But despite Tsarist endeavour Garabagh remained a bastion of Armenian
life and during its 19th and 20th century revival played a central
role. It was home to schools, libraries, printing houses and other
national and cultural organisations and institutions and produced some
of the most outstanding modern Armenian intellectual and literary
figures as well as freedom fighters.
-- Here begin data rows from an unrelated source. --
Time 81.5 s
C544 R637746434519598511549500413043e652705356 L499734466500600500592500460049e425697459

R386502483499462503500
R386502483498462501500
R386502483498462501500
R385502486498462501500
But even as it testifies
forcefully against Azerbaijani chauvinist fabrication this history
does not assign to Armenians any exclusive rights to the region.
Through the centuries as the proportion of non-Armenians increased,
parallel to the Armenian experience was an emerging (conditionally
termed) Azerbaijani one.  Within Garabagh Azerbaijani people
established communities, developed their customs and their traditions
and this alongside Armenians. According to historians, Ouloubabian
among them, Garabagh and Shushi in particular played an important role
during the 19th and 20th century process of Azeri nation formation.

For both Armenians and Azerbaijanis Garabagh became a vibrant centre
of national culture and politics. But in the wake of the defeat of
democratic nationalism it also became a hotbed of nationalist hatreds
and wars that exploded into war at the turn of the 20th century.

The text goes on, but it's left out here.